Fitting orthogonal planes to a point set

Question

I have a set of 3d points to which I want to fit two planes. I know the assignment of points to the planes so I don't need any RANSAC or similar. Currently, I'm using a PCA-based approach to fit two planes and they are rather orthogonal (+/- 2 deg) but I'd like to integrate this knowledge directly into the plane fitting so that the planes are orthogonal by design.

Has someone got an idea for a closed form solution or will I have to do some numerical optimization (should probably work nicely as I already have very good initial values for both planes)?

Answer 1

Here I devise a novel strategy, based on only 3D points, that I think, would work.

I will parametrize a 3D plane by a point $\mathbf{p}$ and its normal $\mathbf{n}$. Imaging you take a pair of oriented points $\mathbf{p}_1$ and $\mathbf{p}_2$, on the point cloud $\mathbf{P}$ with corresponding normals $\mathbf{n}_1$ and $\mathbf{n}_2$. Let $\mathbf{d}$ denote the vector joining two points, i.e. $\mathbf{d}=\mathbf{p}_1-\mathbf{p}_2$ Ideally, two points would be located on orthogonal planes iff :

$$ \lvert \angle(\mathbf{n}_1, \mathbf{n}_2) \rvert = \pi \mathbin{/} 2 \\ \lvert \angle(\mathbf{n}_1, \mathbf{d}) \rvert \leq \pi \mathbin{/} 2 \\ \lvert \angle(\mathbf{n}_2, \mathbf{d}) \rvert \leq \pi \mathbin{/} 2 $$

More over if one wants to penalize the size constraint (for example when the extent of the planes are known), he/she could as well write: $$ \lVert \mathbf{d} \rVert < \tau_{d} $$ where $\tau_{d}$ is a threshold on the 3D extent of the planes.

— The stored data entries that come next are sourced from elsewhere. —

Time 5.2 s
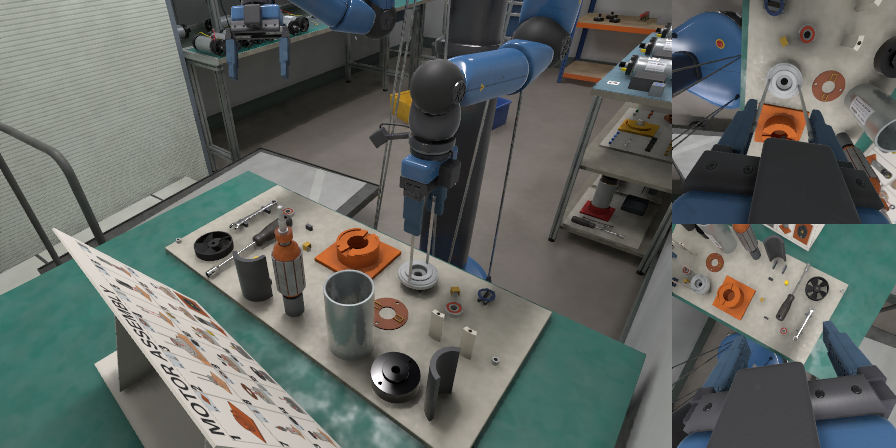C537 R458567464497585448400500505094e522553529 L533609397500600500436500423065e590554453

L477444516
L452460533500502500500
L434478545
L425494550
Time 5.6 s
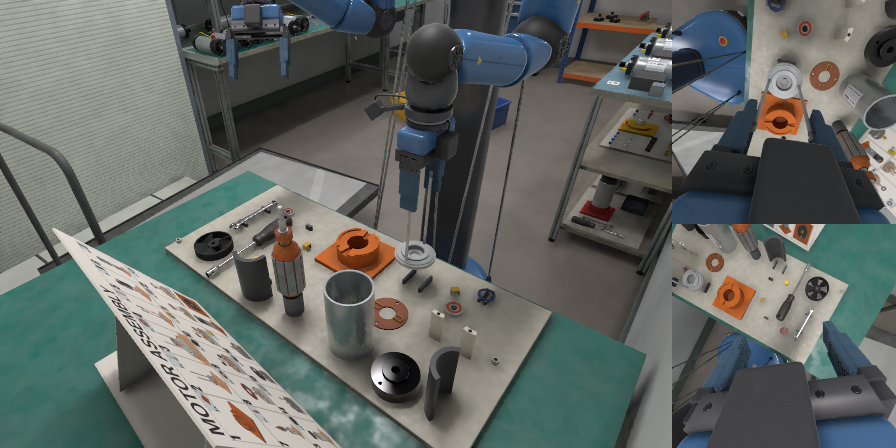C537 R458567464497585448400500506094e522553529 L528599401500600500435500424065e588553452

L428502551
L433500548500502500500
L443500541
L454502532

As I already mentioned, these are ideal cases. In real life, e.g. for the data coming from RGBD sensors, this is never the case. So it is better to introduce a noise threshold, where certain tolerance is maintained for the sake of robustness. Then :

$$ \pi \mathbin{/} 2-\epsilon_n < \angle(\mathbf{n}_1, \mathbf{n}_2) < \pi \mathbin{/} 2+\epsilon_n \\ \lvert \angle(\mathbf{n}_1, \mathbf{d}) \rvert < \pi \mathbin{/} 2 + \epsilon_d\\ \lvert \angle(\mathbf{n}_2, \mathbf{d}) \rvert < \pi \mathbin{/} 2 + \epsilon_d $$ where $\epsilon_d$ and $\epsilon_n$ trades-off noise tolerance to accuracy.

Note that, to guarantee the angles to be lying in range $[-\pi, \pi]$, and to be robust to small angles, the formula from Birdal and Ilic 2015 [1] can be used:

$$ \angle(\mathbf{v_1},\mathbf{v_2}) = \tan^{-1}\big( \frac{ \Vert \mathbf{v_1} \times \mathbf{v_2} \rVert}{\mathbf{v_1} \cdot \mathbf{v_2}}\big) $$

From this points, one could always write a RANSAC loop, where random point pairs are tested for the satisfaction of these constraints. However, a better idea (which would make this more efficient and possibly robust) is to employ a somewhat generalized Hough voting procedure, again similar to 1 or [2].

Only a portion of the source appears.